If you want a small enough chance of duplicates appearing that your code can likely ignore it (unless you have phenomenal volume), then GUIDs are probably your best bet... but these are far longer than 16 digits.

However, if you want numbers that appear at a casual glance to be random, although they are far from it, then a simple algorithm will give you all `10^16`

numbers in a random-looking order. We can achieve this by taking subsequent numbers as a linear transform of the current ones. We can multiply our current value by some number, `a`

and add another value, `b`

, then take the last 16 digits to get the next value. So long as `a`

and `b`

have no common proper factors and neither has any common proper factors with 10^16, this process will cycle through all numbers from zero to `9999999999999999`

in a seemingly random order.

The easiest way to ensure there are no common factors is just to choose two 16-digit primes, which we can do at a site like https://bigprimes.org/.

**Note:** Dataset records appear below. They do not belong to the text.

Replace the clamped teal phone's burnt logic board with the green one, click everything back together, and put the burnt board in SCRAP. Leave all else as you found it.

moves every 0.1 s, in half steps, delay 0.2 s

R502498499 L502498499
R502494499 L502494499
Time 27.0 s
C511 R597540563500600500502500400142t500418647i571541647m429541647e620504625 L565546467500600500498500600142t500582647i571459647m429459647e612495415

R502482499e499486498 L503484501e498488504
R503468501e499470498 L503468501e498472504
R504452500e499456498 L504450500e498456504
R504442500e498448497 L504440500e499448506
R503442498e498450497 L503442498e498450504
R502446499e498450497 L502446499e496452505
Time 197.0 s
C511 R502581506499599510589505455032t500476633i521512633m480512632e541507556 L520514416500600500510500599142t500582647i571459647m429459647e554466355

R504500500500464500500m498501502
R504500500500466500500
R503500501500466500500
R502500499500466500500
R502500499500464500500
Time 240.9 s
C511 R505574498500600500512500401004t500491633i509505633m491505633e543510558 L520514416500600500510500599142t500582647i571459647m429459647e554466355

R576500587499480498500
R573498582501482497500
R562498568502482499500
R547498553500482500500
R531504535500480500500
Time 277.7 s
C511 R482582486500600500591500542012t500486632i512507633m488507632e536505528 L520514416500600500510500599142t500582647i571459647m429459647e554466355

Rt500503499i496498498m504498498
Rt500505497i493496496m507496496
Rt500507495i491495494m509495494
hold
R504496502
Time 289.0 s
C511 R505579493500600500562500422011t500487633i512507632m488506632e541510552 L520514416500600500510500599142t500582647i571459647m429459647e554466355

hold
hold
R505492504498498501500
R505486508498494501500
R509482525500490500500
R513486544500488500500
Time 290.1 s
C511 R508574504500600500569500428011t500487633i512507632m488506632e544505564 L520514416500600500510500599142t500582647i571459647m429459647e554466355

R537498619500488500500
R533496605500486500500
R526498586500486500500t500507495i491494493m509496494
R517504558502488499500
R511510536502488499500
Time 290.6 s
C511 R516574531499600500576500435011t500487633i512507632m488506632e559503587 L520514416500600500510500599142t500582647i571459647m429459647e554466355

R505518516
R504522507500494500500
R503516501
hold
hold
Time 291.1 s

If we can keep hold of or easily look up the last-used id, then we can write it like this:

```
const a = BigInt ( '7791448648907857')
const b = BigInt ( '2320712743817497')
const c = BigInt ('10000000000000000')
const nextId = (previousId) =>
((a * BigInt(previousId) + b) % c)
.toString () .padStart ('0', 16)
const lastRecord = {id: '1234567890123456', more: 'fields'}
console .log (nextId (lastRecord .id))
```

If we can't easily keep track of the last id, but can keep a sequential counter, say `n`

, we can always generate it using the formula

```
id_n = (a ** n + b * ((a ** n - 1) / (a - 1))) % c
```

That would involve efficiently managing modular exponentiation, but that's a well-solved problem and is easy enough to implement.

Don't forget that this is no only not cryptographically secure, it's far far from random. But it will give you random-looking number without repetitions.